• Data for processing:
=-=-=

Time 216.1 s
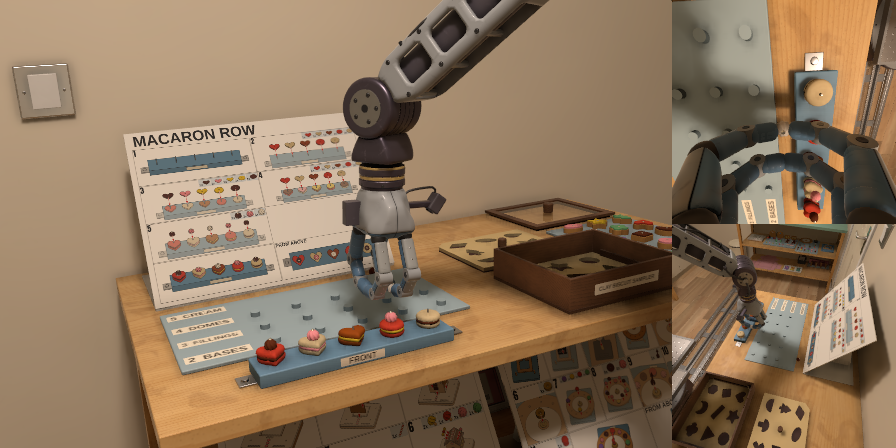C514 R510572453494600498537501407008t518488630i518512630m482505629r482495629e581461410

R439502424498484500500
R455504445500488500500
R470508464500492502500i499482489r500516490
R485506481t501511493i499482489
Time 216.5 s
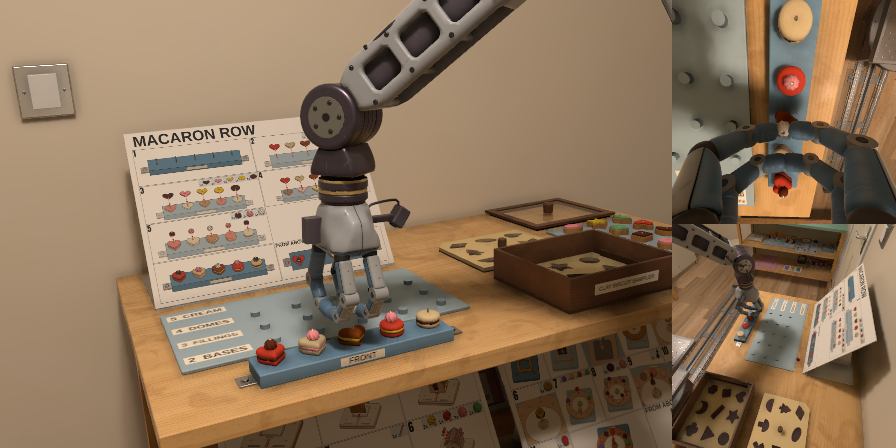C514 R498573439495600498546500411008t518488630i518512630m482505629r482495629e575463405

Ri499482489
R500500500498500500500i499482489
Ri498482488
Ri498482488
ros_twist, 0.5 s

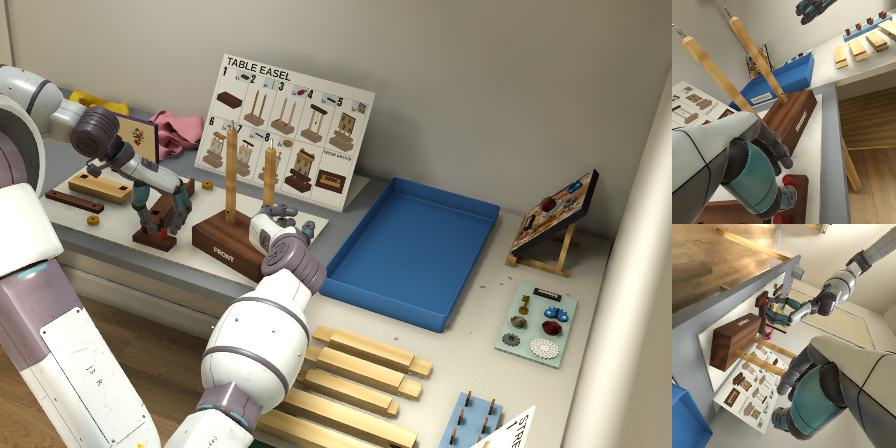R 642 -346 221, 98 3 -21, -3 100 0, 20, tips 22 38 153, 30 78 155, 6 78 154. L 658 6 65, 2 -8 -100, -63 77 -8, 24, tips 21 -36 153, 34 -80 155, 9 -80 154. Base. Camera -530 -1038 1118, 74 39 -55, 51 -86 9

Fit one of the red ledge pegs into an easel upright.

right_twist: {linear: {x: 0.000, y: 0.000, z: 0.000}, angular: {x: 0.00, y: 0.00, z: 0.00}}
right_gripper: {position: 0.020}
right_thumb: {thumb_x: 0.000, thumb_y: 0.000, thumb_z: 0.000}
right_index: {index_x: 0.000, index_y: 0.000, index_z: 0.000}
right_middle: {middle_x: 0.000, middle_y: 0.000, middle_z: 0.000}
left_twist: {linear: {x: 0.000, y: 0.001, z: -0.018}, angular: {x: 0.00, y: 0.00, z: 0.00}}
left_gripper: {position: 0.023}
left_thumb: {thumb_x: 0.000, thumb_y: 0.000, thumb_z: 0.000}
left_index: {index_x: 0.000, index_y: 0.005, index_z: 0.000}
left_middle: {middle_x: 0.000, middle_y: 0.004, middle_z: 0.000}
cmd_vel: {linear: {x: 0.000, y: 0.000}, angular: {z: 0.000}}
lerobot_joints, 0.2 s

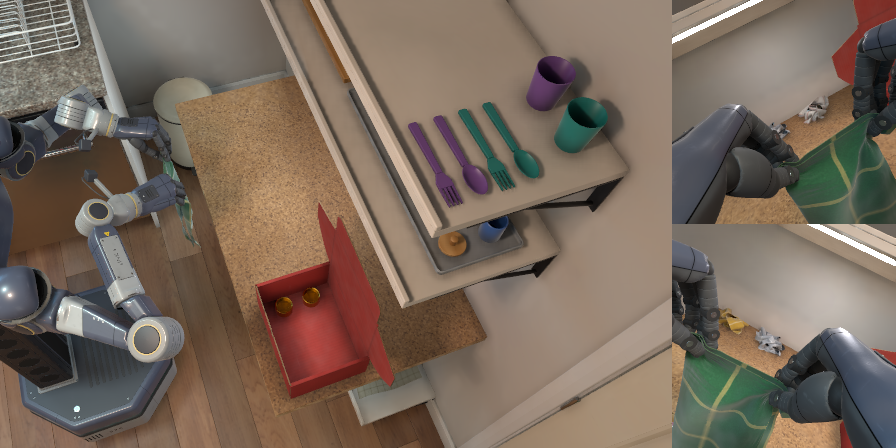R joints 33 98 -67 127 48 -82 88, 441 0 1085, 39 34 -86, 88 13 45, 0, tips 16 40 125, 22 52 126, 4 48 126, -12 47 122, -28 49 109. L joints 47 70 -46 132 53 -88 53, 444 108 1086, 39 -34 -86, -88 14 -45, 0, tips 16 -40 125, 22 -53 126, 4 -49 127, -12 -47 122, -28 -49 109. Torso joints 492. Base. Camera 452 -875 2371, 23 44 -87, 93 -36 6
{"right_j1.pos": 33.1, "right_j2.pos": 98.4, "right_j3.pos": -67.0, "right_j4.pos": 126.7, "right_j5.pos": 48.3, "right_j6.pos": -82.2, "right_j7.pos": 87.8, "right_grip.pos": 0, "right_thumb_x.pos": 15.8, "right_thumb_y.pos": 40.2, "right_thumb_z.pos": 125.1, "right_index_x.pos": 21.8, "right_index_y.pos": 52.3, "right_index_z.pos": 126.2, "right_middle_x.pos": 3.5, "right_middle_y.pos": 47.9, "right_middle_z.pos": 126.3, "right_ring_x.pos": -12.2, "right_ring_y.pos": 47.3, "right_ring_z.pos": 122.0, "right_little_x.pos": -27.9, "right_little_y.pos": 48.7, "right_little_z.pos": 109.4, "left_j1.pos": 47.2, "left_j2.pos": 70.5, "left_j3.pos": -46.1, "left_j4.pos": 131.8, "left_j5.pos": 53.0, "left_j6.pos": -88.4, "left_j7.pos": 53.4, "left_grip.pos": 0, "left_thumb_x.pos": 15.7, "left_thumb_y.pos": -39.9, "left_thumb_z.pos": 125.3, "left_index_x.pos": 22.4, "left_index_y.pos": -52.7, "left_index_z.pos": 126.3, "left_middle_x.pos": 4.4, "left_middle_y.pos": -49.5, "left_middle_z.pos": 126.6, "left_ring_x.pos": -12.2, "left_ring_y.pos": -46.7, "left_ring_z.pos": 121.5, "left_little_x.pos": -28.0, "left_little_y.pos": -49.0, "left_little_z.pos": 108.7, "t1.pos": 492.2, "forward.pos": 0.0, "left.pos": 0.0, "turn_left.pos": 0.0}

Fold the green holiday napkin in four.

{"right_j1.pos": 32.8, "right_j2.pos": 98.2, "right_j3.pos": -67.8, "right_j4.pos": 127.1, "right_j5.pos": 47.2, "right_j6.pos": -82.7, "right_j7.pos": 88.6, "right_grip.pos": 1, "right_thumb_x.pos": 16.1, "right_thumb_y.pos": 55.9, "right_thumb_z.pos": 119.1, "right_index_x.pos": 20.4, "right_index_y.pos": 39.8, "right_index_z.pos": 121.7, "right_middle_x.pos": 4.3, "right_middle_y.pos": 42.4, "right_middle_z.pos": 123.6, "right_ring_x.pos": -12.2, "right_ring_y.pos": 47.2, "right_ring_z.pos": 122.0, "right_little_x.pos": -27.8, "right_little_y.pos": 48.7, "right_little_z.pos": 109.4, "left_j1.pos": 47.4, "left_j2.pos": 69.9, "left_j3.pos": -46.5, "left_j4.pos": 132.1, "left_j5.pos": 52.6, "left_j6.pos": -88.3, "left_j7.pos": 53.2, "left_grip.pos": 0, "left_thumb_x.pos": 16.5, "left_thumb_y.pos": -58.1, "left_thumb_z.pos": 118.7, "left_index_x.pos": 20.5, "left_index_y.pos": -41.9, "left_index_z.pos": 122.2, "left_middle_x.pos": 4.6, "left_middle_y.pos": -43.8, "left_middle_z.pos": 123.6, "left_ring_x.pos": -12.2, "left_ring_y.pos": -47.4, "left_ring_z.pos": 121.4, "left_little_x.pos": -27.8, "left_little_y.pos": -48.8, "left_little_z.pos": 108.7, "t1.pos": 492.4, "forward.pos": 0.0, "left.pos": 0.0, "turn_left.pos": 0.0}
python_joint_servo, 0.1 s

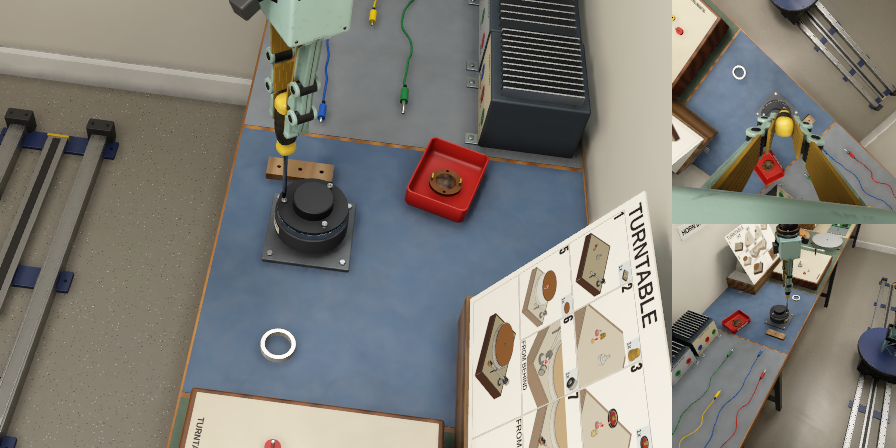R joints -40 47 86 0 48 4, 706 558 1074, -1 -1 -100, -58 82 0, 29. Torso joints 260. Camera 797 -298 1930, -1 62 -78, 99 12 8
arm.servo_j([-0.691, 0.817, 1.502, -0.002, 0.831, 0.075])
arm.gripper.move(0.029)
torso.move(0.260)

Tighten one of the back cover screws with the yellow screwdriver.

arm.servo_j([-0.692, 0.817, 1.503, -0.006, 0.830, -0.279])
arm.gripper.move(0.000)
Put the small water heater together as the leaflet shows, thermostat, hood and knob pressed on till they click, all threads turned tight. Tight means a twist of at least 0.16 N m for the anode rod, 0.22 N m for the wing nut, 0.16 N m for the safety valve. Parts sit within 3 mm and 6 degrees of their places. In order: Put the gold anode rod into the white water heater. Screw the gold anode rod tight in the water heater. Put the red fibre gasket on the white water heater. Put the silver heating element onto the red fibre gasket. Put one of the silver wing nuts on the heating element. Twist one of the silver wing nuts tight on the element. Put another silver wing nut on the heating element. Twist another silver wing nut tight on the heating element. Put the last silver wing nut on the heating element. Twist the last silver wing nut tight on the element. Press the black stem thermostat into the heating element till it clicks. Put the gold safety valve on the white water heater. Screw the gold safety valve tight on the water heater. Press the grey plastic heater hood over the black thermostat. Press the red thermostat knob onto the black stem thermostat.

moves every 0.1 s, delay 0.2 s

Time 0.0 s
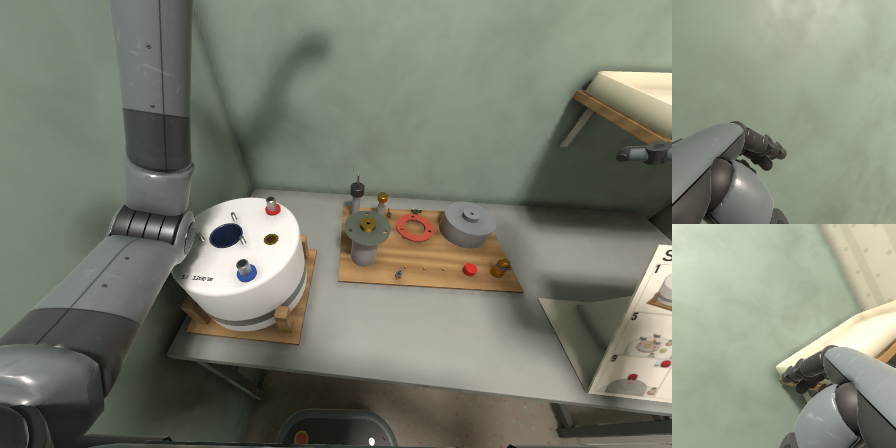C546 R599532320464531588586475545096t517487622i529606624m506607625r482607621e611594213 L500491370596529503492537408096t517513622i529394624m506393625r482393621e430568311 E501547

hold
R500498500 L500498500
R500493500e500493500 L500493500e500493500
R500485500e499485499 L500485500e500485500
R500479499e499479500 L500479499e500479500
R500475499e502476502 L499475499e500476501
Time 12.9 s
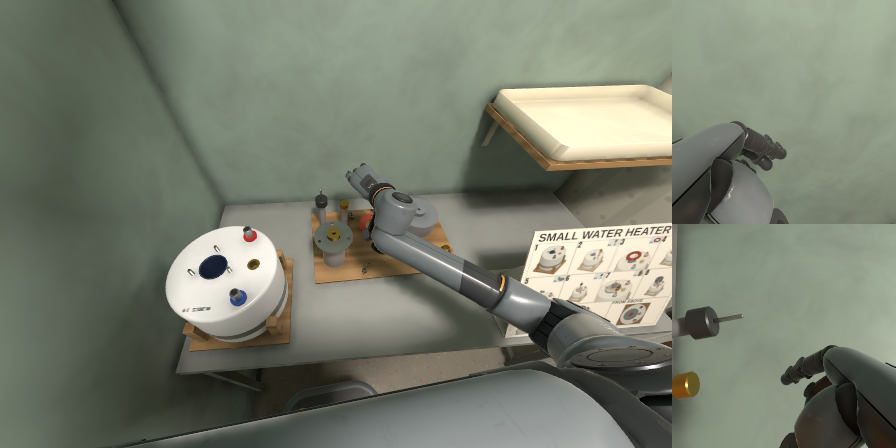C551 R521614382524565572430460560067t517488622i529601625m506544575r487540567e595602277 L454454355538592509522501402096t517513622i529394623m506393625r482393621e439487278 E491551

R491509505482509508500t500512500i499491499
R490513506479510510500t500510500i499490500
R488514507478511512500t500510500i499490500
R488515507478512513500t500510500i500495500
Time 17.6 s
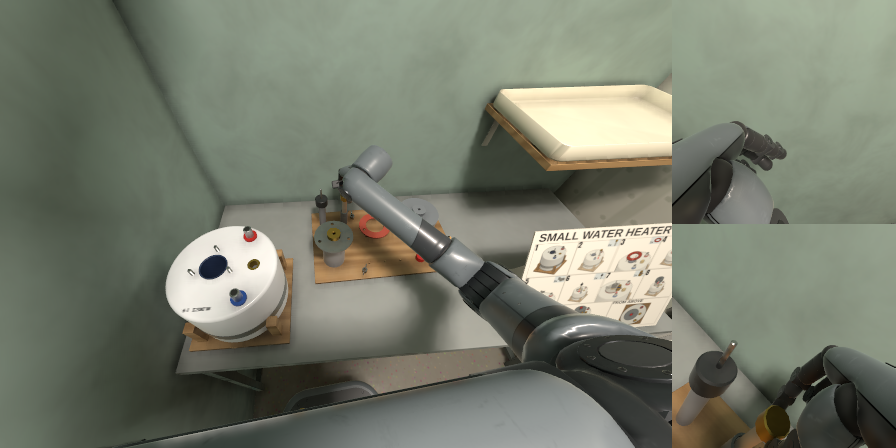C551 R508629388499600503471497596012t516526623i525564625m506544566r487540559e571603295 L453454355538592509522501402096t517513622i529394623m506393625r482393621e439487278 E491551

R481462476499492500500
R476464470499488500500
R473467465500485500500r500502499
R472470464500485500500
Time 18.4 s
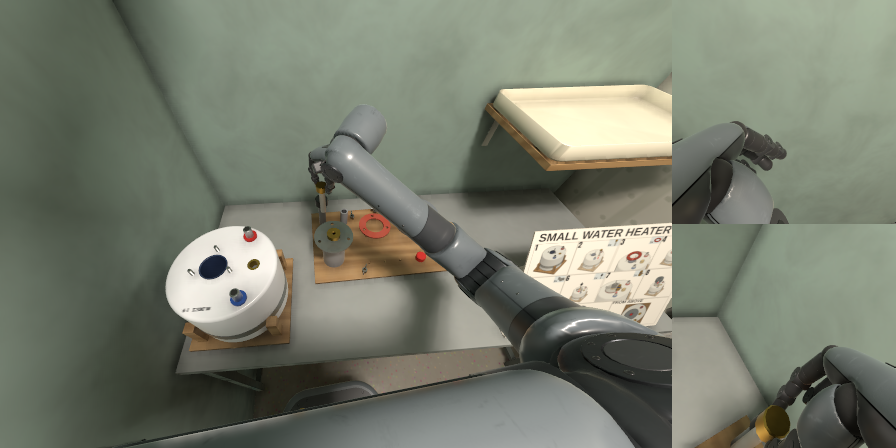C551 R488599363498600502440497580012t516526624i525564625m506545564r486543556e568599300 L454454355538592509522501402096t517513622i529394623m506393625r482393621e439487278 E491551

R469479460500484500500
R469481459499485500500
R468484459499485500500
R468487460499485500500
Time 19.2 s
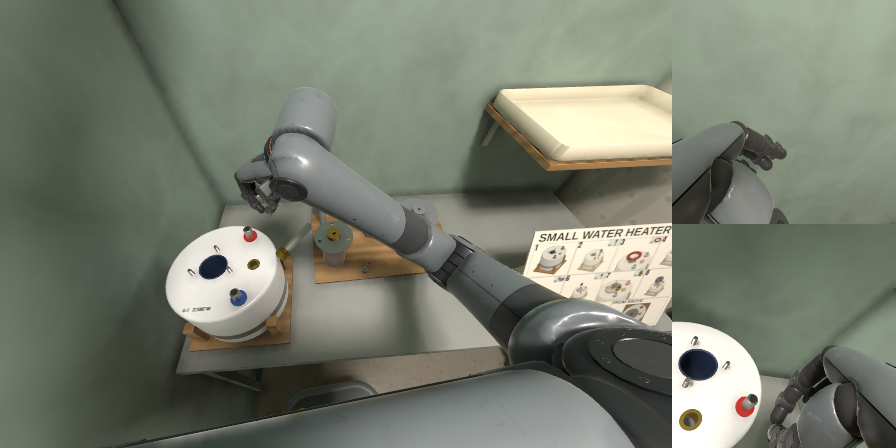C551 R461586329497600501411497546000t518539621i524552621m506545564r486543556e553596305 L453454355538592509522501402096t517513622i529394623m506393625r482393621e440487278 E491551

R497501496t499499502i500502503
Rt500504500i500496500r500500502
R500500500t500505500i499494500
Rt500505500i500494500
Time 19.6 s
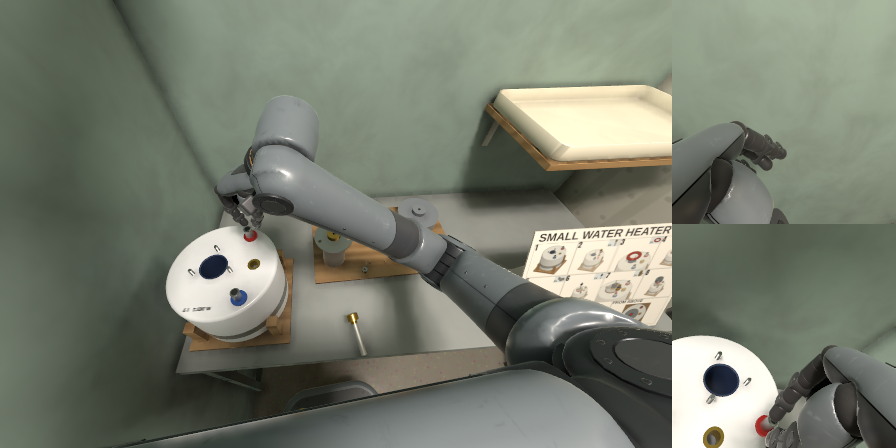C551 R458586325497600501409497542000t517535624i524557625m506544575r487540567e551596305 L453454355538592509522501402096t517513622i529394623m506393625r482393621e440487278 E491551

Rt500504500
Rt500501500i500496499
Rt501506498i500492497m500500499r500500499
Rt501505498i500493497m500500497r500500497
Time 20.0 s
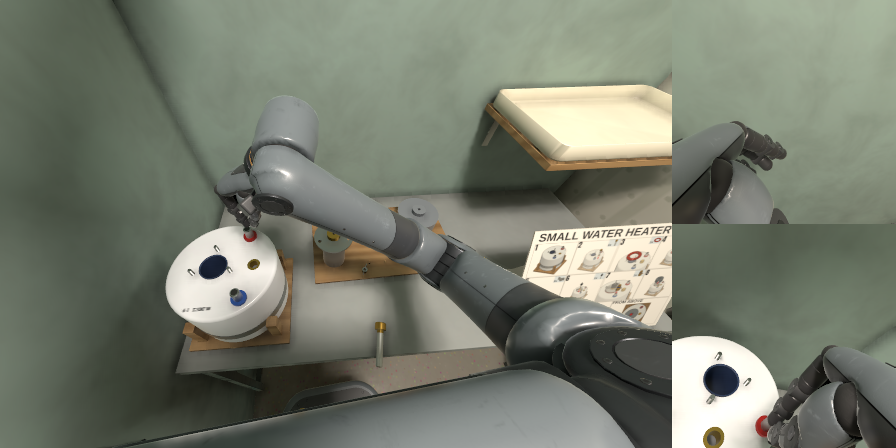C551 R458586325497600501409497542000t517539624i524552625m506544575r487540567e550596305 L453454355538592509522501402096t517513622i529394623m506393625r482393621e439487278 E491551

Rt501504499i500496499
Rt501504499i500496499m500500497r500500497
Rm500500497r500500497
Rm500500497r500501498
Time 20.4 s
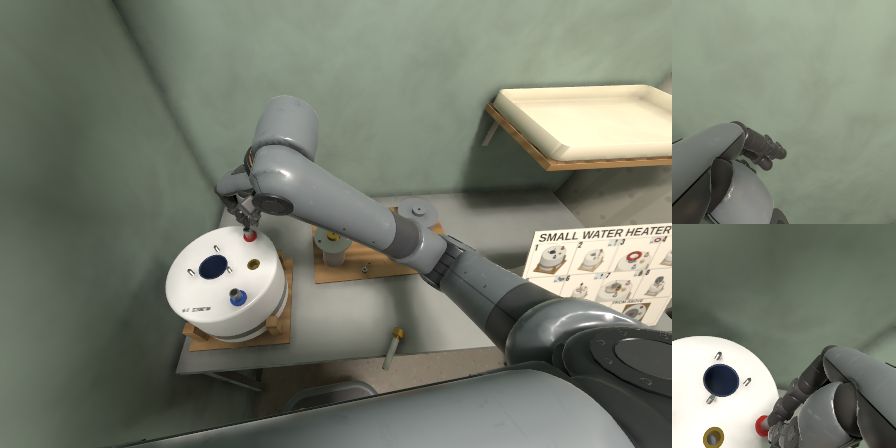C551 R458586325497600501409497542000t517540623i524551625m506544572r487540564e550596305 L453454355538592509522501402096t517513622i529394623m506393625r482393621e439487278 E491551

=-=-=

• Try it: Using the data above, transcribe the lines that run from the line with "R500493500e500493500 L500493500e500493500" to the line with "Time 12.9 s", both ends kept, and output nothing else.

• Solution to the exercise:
R500493500e500493500 L500493500e500493500
R500485500e499485499 L500485500e500485500
R500479499e499479500 L500479499e500479500
R500475499e502476502 L499475499e500476501
Time 12.9 s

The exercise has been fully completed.